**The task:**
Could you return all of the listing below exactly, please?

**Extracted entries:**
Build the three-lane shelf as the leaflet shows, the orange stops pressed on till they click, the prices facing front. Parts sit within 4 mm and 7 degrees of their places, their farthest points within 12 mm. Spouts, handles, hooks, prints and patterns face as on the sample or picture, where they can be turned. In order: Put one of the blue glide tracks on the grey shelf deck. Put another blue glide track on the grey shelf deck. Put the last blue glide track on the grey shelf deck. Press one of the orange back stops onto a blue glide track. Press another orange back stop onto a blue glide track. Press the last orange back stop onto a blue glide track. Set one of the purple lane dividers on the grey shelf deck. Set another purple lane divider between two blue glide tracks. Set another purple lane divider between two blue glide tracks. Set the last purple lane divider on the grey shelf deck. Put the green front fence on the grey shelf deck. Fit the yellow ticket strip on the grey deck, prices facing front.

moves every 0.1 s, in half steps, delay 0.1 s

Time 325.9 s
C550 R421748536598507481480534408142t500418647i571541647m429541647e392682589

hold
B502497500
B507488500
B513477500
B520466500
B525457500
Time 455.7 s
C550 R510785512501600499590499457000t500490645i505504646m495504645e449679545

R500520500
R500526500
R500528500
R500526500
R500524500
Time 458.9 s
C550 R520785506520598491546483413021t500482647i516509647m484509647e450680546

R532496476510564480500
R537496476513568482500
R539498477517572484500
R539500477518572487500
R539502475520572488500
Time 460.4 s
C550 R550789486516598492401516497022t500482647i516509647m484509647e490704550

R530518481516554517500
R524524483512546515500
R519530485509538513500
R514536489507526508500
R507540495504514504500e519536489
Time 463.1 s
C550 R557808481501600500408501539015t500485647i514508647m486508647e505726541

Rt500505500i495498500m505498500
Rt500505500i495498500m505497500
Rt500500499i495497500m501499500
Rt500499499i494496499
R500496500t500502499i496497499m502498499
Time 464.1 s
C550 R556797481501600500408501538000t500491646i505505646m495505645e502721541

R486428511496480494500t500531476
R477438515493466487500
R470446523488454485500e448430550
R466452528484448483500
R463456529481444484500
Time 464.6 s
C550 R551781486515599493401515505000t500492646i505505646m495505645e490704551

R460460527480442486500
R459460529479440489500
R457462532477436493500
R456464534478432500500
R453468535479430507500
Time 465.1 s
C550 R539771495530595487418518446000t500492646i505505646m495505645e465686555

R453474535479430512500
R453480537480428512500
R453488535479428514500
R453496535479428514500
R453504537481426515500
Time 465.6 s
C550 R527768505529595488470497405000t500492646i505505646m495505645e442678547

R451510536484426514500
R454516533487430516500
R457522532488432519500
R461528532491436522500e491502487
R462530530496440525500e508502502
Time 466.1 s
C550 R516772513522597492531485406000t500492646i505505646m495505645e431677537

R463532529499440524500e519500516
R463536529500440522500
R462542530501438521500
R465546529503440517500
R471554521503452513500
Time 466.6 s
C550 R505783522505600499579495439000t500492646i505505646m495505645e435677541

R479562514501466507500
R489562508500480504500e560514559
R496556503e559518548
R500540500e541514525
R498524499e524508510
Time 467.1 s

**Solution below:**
Build the three-lane shelf as the leaflet shows, the orange stops pressed on till they click, the prices facing front. Parts sit within 4 mm and 7 degrees of their places, their farthest points within 12 mm. Spouts, handles, hooks, prints and patterns face as on the sample or picture, where they can be turned. In order: Put one of the blue glide tracks on the grey shelf deck. Put another blue glide track on the grey shelf deck. Put the last blue glide track on the grey shelf deck. Press one of the orange back stops onto a blue glide track. Press another orange back stop onto a blue glide track. Press the last orange back stop onto a blue glide track. Set one of the purple lane dividers on the grey shelf deck. Set another purple lane divider between two blue glide tracks. Set another purple lane divider between two blue glide tracks. Set the last purple lane divider on the grey shelf deck. Put the green front fence on the grey shelf deck. Fit the yellow ticket strip on the grey deck, prices facing front.

moves every 0.1 s, in half steps, delay 0.1 s

Time 325.9 s
C550 R421748536598507481480534408142t500418647i571541647m429541647e392682589

hold
B502497500
B507488500
B513477500
B520466500
B525457500
Time 455.7 s
C550 R510785512501600499590499457000t500490645i505504646m495504645e449679545

R500520500
R500526500
R500528500
R500526500
R500524500
Time 458.9 s
C550 R520785506520598491546483413021t500482647i516509647m484509647e450680546

R532496476510564480500
R537496476513568482500
R539498477517572484500
R539500477518572487500
R539502475520572488500
Time 460.4 s
C550 R550789486516598492401516497022t500482647i516509647m484509647e490704550

R530518481516554517500
R524524483512546515500
R519530485509538513500
R514536489507526508500
R507540495504514504500e519536489
Time 463.1 s
C550 R557808481501600500408501539015t500485647i514508647m486508647e505726541

Rt500505500i495498500m505498500
Rt500505500i495498500m505497500
Rt500500499i495497500m501499500
Rt500499499i494496499
R500496500t500502499i496497499m502498499
Time 464.1 s
C550 R556797481501600500408501538000t500491646i505505646m495505645e502721541

R486428511496480494500t500531476
R477438515493466487500
R470446523488454485500e448430550
R466452528484448483500
R463456529481444484500
Time 464.6 s
C550 R551781486515599493401515505000t500492646i505505646m495505645e490704551

R460460527480442486500
R459460529479440489500
R457462532477436493500
R456464534478432500500
R453468535479430507500
Time 465.1 s
C550 R539771495530595487418518446000t500492646i505505646m495505645e465686555

R453474535479430512500
R453480537480428512500
R453488535479428514500
R453496535479428514500
R453504537481426515500
Time 465.6 s
C550 R527768505529595488470497405000t500492646i505505646m495505645e442678547

R451510536484426514500
R454516533487430516500
R457522532488432519500
R461528532491436522500e491502487
R462530530496440525500e508502502
Time 466.1 s
C550 R516772513522597492531485406000t500492646i505505646m495505645e431677537

R463532529499440524500e519500516
R463536529500440522500
R462542530501438521500
R465546529503440517500
R471554521503452513500
Time 466.6 s
C550 R505783522505600499579495439000t500492646i505505646m495505645e435677541

R479562514501466507500
R489562508500480504500e560514559
R496556503e559518548
R500540500e541514525
R498524499e524508510
Time 467.1 s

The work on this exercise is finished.